7:41 PM EDT, June 13, 2012
Watermelon ranks as a low-acid food.
Just when you think you've heard them all, another diet trend hits the market. This time it's the "low-acid" diet, which purports that there are health benefits to restricting the intake of foods and beverages that are high-acid, and thus have a low pH (the lower the pH, the higher a food's acidity).
All foods and beverages have acidity levels on a pH scale of 0 to 14, with distilled water falling in the neutral range at a pH of 7. In general, low-acid foods include beans, nuts, olive oil, fruits such as watermelon and grapefruit, and vegetables including lettuce, broccoli and celery. Foods that are high-acid include processed foods, coffee, alcohol and animal proteins, including dairy products, chicken, fish and red meat.

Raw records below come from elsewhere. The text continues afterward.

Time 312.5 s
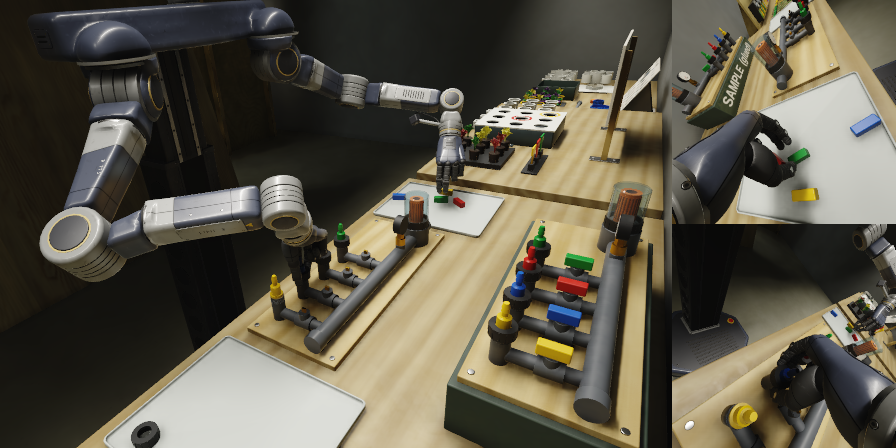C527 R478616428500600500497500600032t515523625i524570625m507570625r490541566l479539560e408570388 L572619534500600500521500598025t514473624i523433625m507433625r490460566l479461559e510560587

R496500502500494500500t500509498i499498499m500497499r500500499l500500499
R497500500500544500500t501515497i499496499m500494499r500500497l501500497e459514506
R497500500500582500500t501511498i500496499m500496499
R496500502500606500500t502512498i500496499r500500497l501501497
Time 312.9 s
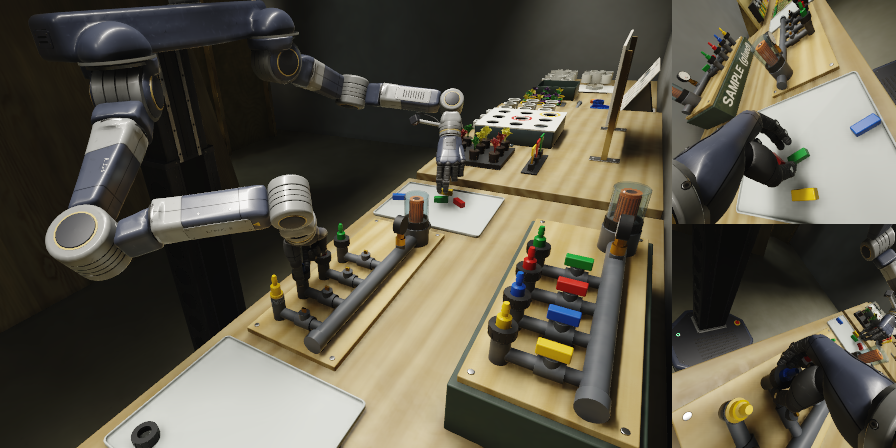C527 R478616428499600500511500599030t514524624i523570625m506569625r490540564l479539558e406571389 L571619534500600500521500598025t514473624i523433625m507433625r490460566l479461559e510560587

Claims have been made about the potential health advantages of a low-acid diet, including lowered disease-causing inflammation and improved overall health, as well as treating conditions like acid reflux and osteoporosis.
Still, there's not much proof that healthy people need to worry about their dietary acid intake, but the low-acid diet follows the general principles for health outlined by most health organizations, including theU.S. Department of Agriculturedietary guidelines: Eat more fruits and vegetables, fewer processed foods, and replace some animal proteins with plant proteins.

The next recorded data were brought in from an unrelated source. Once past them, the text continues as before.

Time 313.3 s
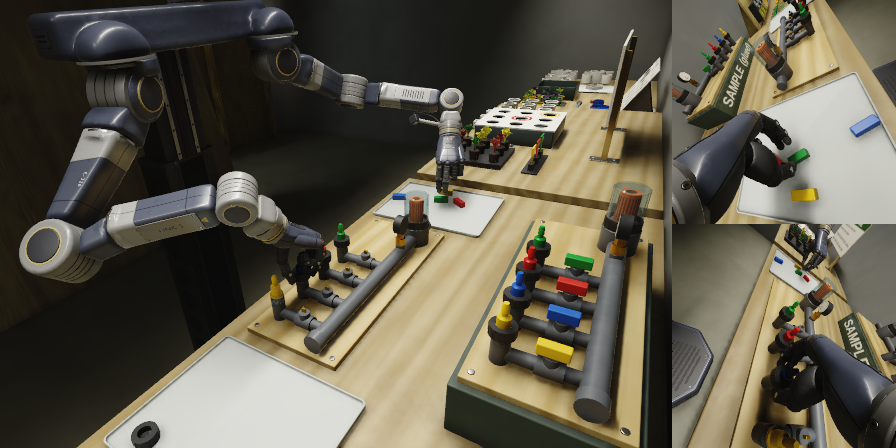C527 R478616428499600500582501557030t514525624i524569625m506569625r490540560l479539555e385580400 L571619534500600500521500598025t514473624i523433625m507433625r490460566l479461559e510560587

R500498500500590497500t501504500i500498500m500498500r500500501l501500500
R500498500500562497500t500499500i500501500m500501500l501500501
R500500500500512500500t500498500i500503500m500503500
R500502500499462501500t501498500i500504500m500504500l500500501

Health experts report that there's no good evidence that you need to regulate the acidity of your diet, because your body does a good job of this on its own: Your blood pH is maintained tightly at 7.35 to 7.45. However, there is some science linking low-acid diets with bone health, because high-animal protein diets — essentially high-acid diets — appear to boost mineral loss from bones.
Also, the diet may be useful for treating laryngopharyngeal reflux. A 2011 study of 20 subjects with reflux reported a 95 percent improvement in symptoms when they followed a strict low-acid diet, but more research is needed. Eat more plant foods and less animal proteins: simple health advice everyone can benefit from.